Standard fittings demonstrate this. OpenZeppelin's EVM patterns are Lindy — battle-tested since 2016. When ported to Move, the patterns transfer even though the implementation is new. The schema (access control, safe math, time locks) survives across platforms because the underlying problems are the same.
The Matrix
Jobs × Attributes = Visibility.
| Job | Artifact | Owner | Status |
|---|---|---|---|
| ? | ? | ? | ? |
Each row is a job. Each column is what you need to know. Empty cells are blind spots.
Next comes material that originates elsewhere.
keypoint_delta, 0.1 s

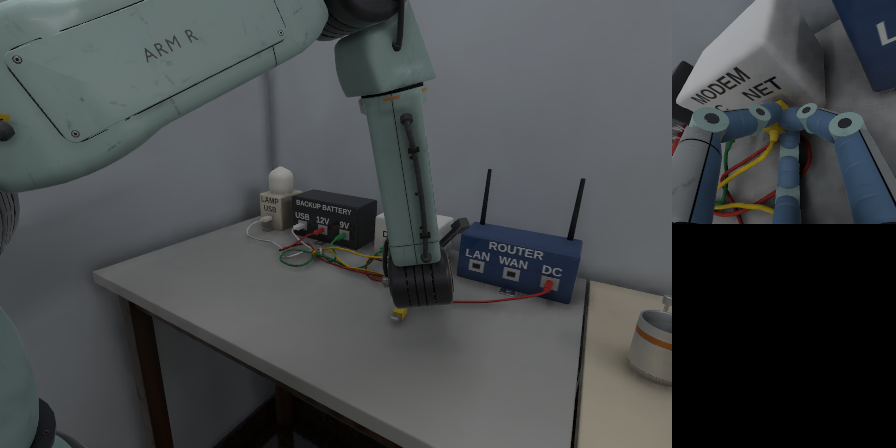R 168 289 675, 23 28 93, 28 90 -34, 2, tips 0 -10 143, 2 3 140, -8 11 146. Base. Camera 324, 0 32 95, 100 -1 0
The reference schema procedure above is how you fill the cells fast — by translating from a domain where you already filled them.
Applied:
- Marketing Protocols — 25 jobs × 8 attributes
- Jobs To Be Done — What customers hire products to do
- Smart Contract Standards — EVM × Move × SVM comparison tables
Context
- Matrix Thinking — Making invisible visible
- Knowledge Stack — Primitives → Protocols → Standards → Platform
- Smart Contract Standards — Worked example: EVM as reference schema for Move
- A&ID Template — Worked example: P&ID as reference schema for agent nomenclature
- Naming Standards — Consistent taxonomy makes schemas navigable
- Data Footprint — The data model IS the knowledge schema for any domain
- Tight Five — The schema that organises schemas
- Hacker Laws — Lindy Effect: survival validates the schema
- Jobs To Be Done — What customers hire products to do
- Work Charts — Human/AI capability mapping
Links
- Schema Development — Psychology of knowledge schemas
- Diátaxis — Four documentation types serve four learning needs
Questions
How do you know when a reference schema is helping you learn — versus trapping you in the old model's assumptions?
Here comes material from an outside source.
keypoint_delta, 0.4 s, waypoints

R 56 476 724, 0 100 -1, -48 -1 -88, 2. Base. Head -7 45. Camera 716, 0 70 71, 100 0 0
- Which "genuinely new" concept in your current learning target would be invisible if you only translated from your anchor?
- When the anchor has a concept the target deliberately omits (like
ReentrancyGuardin Move), is the absence a feature or a blind spot you'll pay for later? - What's the minimum number of "genuinely new" rows that justify learning a new domain — versus staying in the anchor domain and waiting for it to catch up?
- If an agent follows this procedure with a different anchor, do they arrive at the same schema — or does the anchor determine what you see?